JAKARTA, GLOBALPLANET - Referendum yang diikuti 51 persen dari total jumlah daftar pemilih tetap (DPT) itu untuk sementara waktu memenangkan FTA RI-Swiss, termasuk perdagangan minyak sawit mentah atau crude palm oil (CPO).
"Kami menyambut baik sikap masyarakat Swiss yang memahami isu-isu keberlanjutan sawit dengan baik," kata Ketua Bidang Komunikasi Gapki Tofan Mahdi, Selasa (9/3/2021).
Tofan yakin sektor kelapa sawit akan selalu mendapat protes di Benua Eropa karena banyak Lembaga Swadaya Masyarakat (LSM) yang menentang minyak sawit masuk perjanjian IE-CEPA (Indonesia-EFTA Comprehensive Economic Partnership Agreement).
"Tentu saja, serangan terhadap sawit di Tanah Eropa masih akan terus terjadi selama sawit masih menjadi komoditas nomor satu dalam pasar minyak nabati dunia," ujar Tofan.
"LSM-LSM anti-sawit di Swiss masih terus mencari cara lain agar sawit tidak masuk dalam IE-CEPA," tambahnya.
Sebanyak 51,6 persen suara masyarakat Swiss mendukung minyak sawit Indonesia bisa dijual di pasar Swiss bebas bea cukai.

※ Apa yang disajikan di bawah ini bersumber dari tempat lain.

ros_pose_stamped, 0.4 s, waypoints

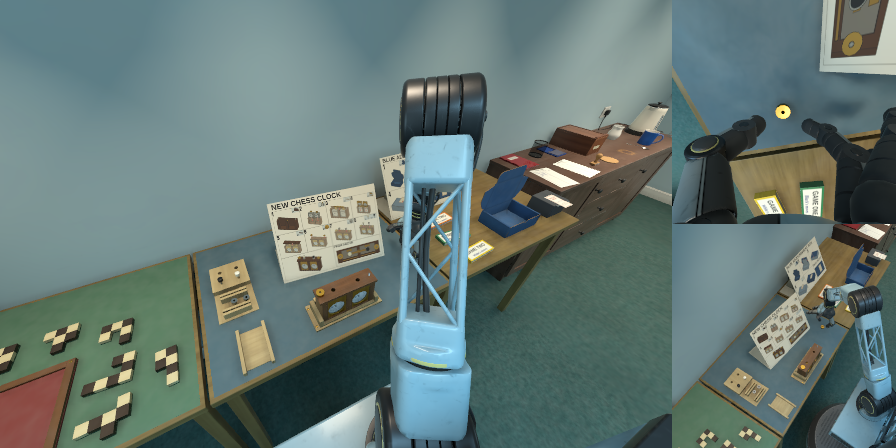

Sebelumnya, kampanye penolakan produk kelapa sawit dan turunannya dari Indonesia terjadi di Swiss. Bahkan, usulan referendum penolakan produk tersebut masuk ke Bundekanzlei, Mahkamah Konstitusi Swiss.
Pada Juli 2020, Kedutaan Besar Republik Indonesia untuk Swiss menyebut, referendum itu muncul karena ada kelompok yang tidak setuju dengan IE-CEPA, lantaran terdapat komoditas minyak sawit yang masuk di dalam drafnya.